Create a database that can differentiate and identify all recipes in some way. Let the crafting code depend entirely on them as entities (by using the tables as index, or by using an id as index, …). Then how you select the recipes is purely a matter of interfacing, supporting selection/search methods is a piece of cake then. You could support all criteria to select/search for recipes that way without much work.

Also, do I start writing it as a standalone program for a single turtle, or do I make a central computer that instructs one or more turtles to do what's necessary? If I make the inventory multi-storey then one turtle per storey delivering materials to a master crafter turtle would make sense, and the player can monitor progress from the console.
My advise on this one is a bit the same as on the previous question. Make it modular; use abstraction.
E.g. create an API that supports crafting of any arbitrary recipe given that it has an interface (another API/metatable probably) that it can query for items. Calling the methods on that interface will ensure delivery of the items in known slots. Whether the interface will do this by fetching the items from chests itself, or by commanding other turtles to bring them doesn't matter at this point.
Then you can create two (or more) APIS that implement this interface, one that commands slave turtles, one that does all the work itself.
Then you create a solid database for all recipes, make all entries unique and make them all have every relevant piece of info on a recipe you can think of.
Next you could create the wrapper that can query the database for recipes, passes the specified transportation interface to the crafting API and passes the recipe retrieved from the database to the crafting API.

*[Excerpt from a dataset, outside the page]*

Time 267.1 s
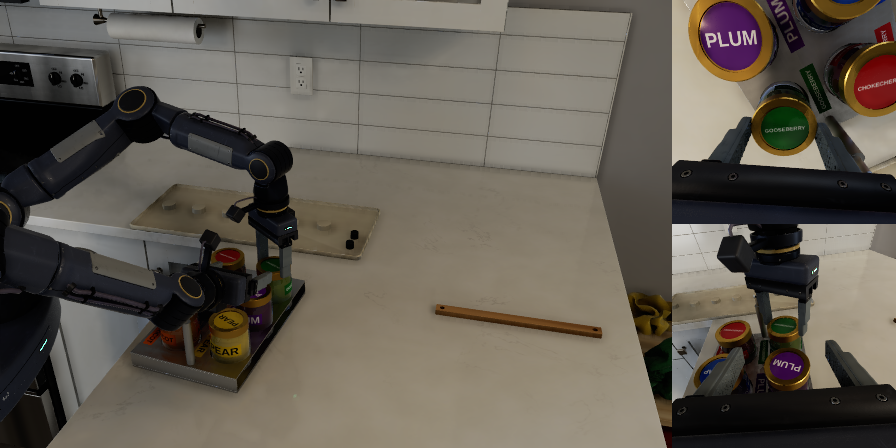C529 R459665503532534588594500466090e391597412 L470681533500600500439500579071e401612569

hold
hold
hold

If you follow a design like this and you decide to implement only one of the transportation methods, that's fine. It's a minimal amount of work to implement more transportation API's later and they are totally independent of the rest of the code. And best of all, following a solid design like this will probably even make easier to code it all.

I don't want to act like you couldn't think(/haven't though) of this yourself, I just got a bit carried away. :D/> (I will need to hold myself in order to not start on it myself. :P/>)
PhilHibbs #9
Posted 01 February 2013 - 05:12 AM
I don't want to act like you couldn't think(/haven't though) of this yourself, I just got a bit carried away. :D/>/>/> (I will need to hold myself in order to not start on it myself. :P/>/>/>)
My design skills are severely rusty so it's good to get this input. It's been a long time since I've done any significant amount of object-oriented programming, I've mostly been using package tools and patching the gaps with little Perl scripts for the last 15 years or so.

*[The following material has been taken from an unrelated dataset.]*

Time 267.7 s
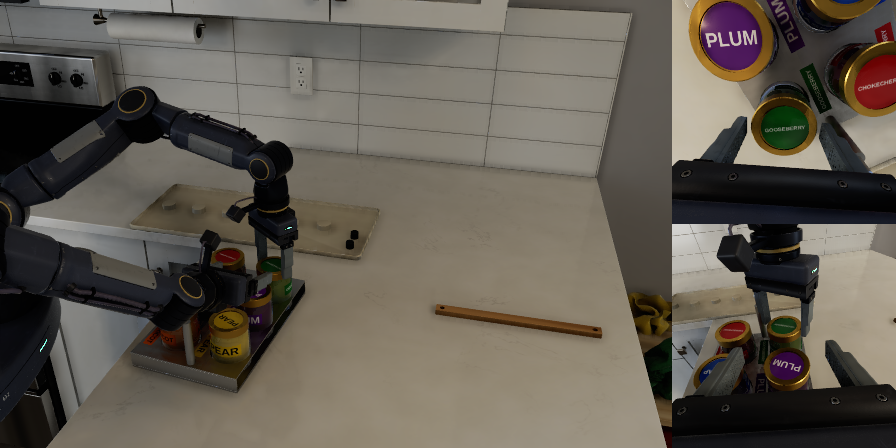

The biggest problem is that I'm impatient, I want to see something happening right away, so I tend to bodge things together and code myself into a corner.
Orwell #10
Posted 01 February 2013 - 05:18 AM
I don't want to act like you couldn't think(/haven't though) of this yourself, I just got a bit carried away. :D/>/> (I will need to hold myself in order to not start on it myself. :P/>/>)
My design skills are severely rusty so it's good to get this input. It's been a long time since I've done any significant amount of object-oriented programming, I've mostly been using package tools and patching the gaps with little Perl scripts for the last 15 years or so.
You've been in the game for a long time it seems. :P/> I'd love to get some feedback on the design if you have the time to think about it. If you could find any hick-ups or errors, we could improve this to the point of an optimal design. :)/> (doesn't mean I want to interfere with your coding though)
PhilHibbs #11
Posted 01 February 2013 - 06:06 AM
You've been in the game for a long time it seems.
I wrote my first program in 1977 or 1978. I was 9 years old.